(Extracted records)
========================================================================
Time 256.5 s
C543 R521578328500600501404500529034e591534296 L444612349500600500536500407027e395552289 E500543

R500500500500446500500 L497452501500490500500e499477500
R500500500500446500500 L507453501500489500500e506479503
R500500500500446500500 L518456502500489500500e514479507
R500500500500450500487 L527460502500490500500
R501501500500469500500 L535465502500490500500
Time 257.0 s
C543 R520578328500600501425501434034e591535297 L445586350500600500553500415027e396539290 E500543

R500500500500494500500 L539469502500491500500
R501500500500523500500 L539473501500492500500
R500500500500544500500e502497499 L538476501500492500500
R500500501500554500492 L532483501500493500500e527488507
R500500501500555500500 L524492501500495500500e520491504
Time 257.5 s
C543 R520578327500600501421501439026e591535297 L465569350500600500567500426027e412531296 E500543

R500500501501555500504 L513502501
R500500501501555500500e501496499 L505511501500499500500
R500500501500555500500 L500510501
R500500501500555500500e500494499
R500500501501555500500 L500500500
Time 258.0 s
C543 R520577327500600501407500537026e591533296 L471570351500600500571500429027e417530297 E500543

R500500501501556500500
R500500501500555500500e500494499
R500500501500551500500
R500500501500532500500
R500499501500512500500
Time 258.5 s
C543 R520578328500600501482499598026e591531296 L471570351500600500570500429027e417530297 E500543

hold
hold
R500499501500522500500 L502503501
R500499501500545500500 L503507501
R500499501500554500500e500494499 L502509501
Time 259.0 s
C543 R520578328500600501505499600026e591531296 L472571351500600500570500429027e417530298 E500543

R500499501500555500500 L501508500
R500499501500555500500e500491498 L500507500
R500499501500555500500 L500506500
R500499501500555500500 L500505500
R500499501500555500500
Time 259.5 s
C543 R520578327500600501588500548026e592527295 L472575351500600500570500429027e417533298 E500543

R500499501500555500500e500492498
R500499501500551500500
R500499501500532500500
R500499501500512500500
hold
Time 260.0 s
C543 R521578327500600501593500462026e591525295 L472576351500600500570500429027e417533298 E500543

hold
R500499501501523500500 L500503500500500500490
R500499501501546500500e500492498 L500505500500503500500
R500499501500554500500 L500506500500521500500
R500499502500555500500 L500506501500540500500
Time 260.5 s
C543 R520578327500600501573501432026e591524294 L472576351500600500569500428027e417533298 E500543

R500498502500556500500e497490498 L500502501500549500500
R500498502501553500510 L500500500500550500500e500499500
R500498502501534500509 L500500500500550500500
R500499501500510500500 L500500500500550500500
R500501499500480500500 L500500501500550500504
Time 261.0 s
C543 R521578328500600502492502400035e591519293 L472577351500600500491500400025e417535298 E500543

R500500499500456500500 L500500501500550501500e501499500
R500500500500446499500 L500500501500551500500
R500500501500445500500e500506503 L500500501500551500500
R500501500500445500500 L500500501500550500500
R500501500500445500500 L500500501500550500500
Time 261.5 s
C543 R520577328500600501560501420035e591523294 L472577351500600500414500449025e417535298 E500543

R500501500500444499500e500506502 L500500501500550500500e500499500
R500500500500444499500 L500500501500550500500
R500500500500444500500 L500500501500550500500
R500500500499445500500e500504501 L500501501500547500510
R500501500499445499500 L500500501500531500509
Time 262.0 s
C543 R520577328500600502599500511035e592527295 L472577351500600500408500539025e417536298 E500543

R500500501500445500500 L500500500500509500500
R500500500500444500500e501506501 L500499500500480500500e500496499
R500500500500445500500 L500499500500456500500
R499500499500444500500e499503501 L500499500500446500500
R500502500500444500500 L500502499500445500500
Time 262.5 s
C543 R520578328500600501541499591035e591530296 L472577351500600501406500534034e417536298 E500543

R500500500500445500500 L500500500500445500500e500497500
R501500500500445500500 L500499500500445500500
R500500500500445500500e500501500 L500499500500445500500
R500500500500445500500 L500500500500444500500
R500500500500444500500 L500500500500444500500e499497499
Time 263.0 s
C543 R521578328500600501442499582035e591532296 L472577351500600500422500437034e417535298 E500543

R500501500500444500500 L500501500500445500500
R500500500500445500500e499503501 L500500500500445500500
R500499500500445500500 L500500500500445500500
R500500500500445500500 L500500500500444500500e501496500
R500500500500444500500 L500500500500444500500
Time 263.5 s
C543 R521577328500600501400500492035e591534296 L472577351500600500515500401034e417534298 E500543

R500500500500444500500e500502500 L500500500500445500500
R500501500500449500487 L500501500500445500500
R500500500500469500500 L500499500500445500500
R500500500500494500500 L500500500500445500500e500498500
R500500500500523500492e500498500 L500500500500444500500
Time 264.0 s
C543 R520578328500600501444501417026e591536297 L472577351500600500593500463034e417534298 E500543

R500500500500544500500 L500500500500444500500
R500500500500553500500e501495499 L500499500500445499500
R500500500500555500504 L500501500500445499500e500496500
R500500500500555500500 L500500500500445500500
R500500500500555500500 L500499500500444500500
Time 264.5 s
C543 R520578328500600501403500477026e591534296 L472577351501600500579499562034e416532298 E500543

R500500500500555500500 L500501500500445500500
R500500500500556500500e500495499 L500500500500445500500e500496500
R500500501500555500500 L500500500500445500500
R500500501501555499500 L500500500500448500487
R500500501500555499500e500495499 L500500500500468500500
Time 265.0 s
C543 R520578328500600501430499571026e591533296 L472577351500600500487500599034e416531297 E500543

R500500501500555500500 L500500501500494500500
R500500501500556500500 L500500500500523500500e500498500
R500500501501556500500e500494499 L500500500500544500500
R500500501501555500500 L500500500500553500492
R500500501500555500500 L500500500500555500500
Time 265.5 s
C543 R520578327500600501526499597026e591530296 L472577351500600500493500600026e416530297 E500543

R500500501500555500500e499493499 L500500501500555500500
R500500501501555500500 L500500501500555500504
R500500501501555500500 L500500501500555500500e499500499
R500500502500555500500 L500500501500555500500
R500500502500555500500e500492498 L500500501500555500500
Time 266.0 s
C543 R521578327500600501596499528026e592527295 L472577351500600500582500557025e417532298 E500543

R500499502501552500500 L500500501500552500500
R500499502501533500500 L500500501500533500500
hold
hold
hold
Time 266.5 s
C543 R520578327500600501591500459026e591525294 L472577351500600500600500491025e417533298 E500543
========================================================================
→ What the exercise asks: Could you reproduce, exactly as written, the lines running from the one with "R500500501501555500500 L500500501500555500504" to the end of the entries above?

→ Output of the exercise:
R500500501501555500500 L500500501500555500504
R500500501501555500500 L500500501500555500500e499500499
R500500502500555500500 L500500501500555500500
R500500502500555500500e500492498 L500500501500555500500
Time 266.0 s
C543 R521578327500600501596499528026e592527295 L472577351500600500582500557025e417532298 E500543

R500499502501552500500 L500500501500552500500
R500499502501533500500 L500500501500533500500
hold
hold
hold
Time 266.5 s
C543 R520578327500600501591500459026e591525294 L472577351500600500600500491025e417533298 E500543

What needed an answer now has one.